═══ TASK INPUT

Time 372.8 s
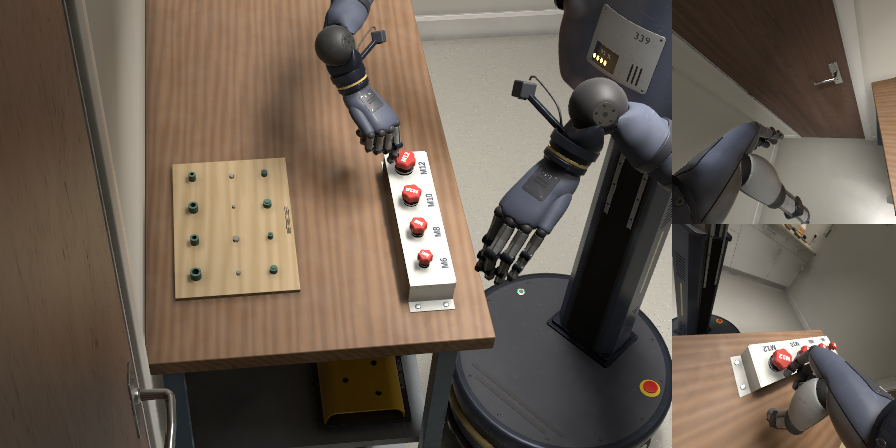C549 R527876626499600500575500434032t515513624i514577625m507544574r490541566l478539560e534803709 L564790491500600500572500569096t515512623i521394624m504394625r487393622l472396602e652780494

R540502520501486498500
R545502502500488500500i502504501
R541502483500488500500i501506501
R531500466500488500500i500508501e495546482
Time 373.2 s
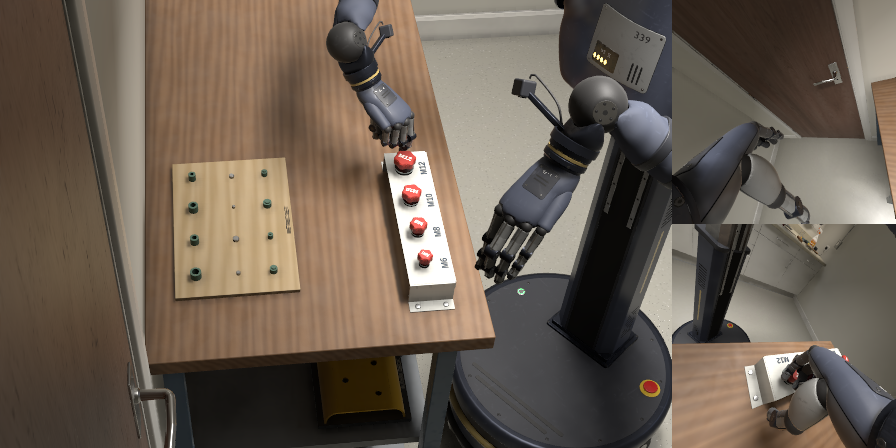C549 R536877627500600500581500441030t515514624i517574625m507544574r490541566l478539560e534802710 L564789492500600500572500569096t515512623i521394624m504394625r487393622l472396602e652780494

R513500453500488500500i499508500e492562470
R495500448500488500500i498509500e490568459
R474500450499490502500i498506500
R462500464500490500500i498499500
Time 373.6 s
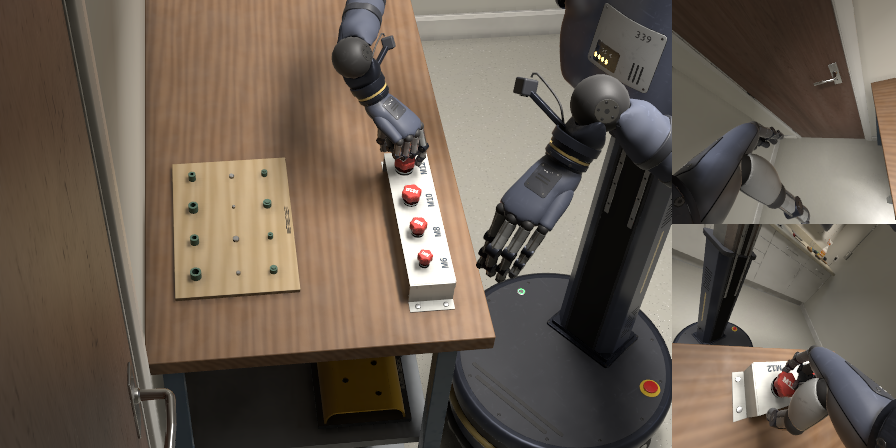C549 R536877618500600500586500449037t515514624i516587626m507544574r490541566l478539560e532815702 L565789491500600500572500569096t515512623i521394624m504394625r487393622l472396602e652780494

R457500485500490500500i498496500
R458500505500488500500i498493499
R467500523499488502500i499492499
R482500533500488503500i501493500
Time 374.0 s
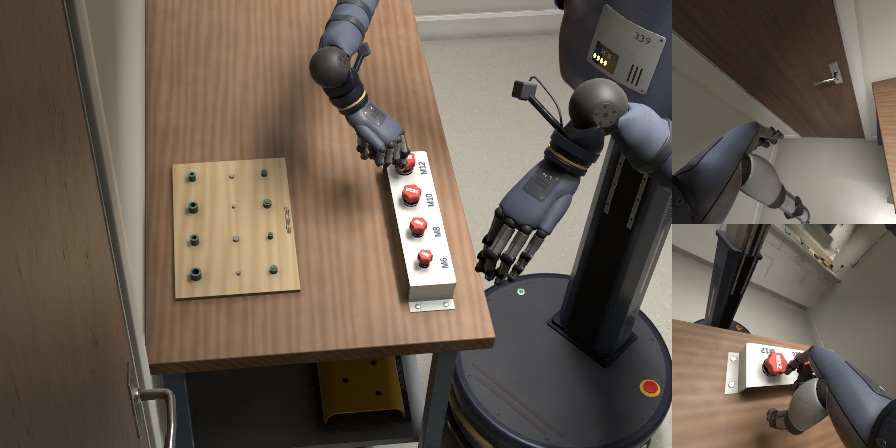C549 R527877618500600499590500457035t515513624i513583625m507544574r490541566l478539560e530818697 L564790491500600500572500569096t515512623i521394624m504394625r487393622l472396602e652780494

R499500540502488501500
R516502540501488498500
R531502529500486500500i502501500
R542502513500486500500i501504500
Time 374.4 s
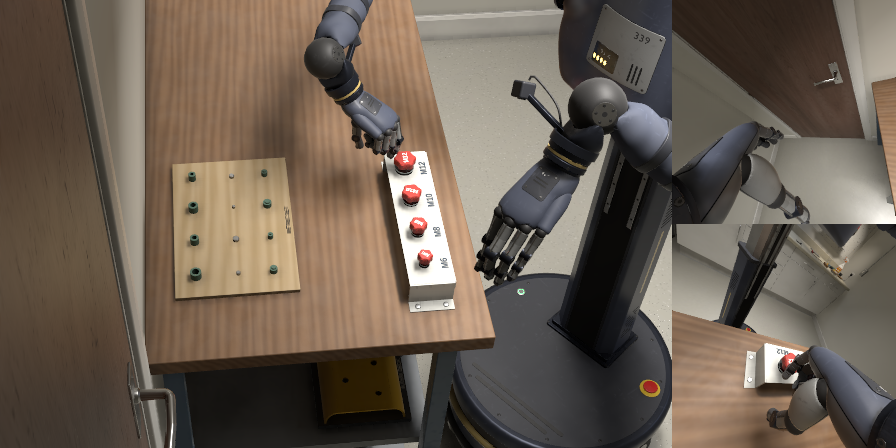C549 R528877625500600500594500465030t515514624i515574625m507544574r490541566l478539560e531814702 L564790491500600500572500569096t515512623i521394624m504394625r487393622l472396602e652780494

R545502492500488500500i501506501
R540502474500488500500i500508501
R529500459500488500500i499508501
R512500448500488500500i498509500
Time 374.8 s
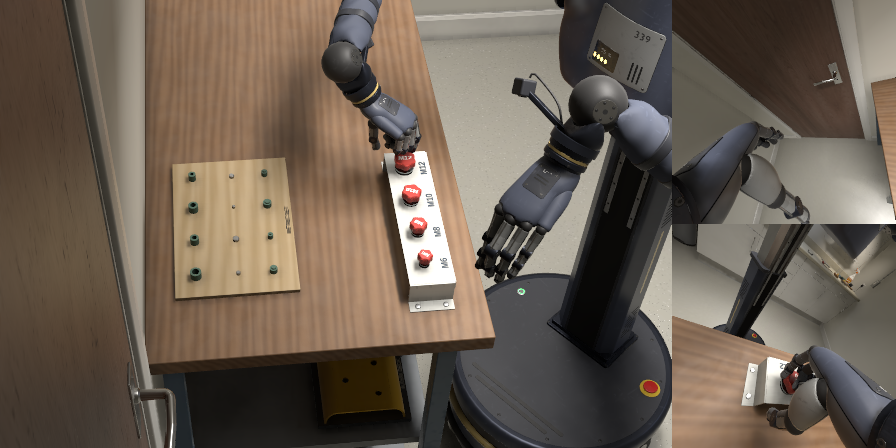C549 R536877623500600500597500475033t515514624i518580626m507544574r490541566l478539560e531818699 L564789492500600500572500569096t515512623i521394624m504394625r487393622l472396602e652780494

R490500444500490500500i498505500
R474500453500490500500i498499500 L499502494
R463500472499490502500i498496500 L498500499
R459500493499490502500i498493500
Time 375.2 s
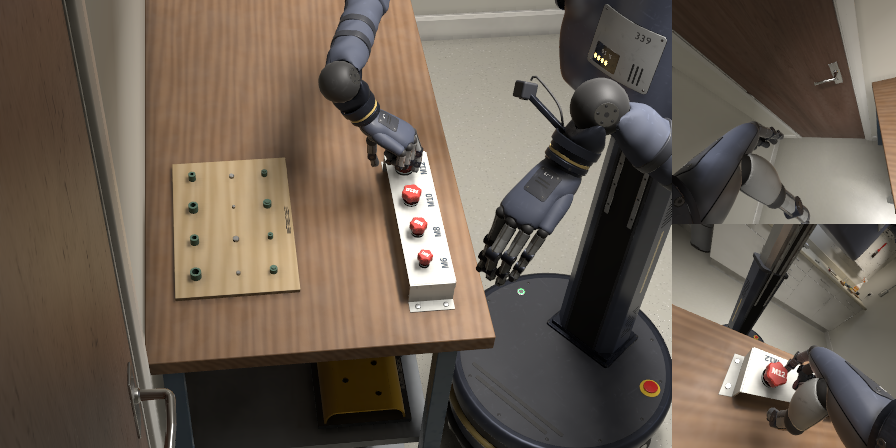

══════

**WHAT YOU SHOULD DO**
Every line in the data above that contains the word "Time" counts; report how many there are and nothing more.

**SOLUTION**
7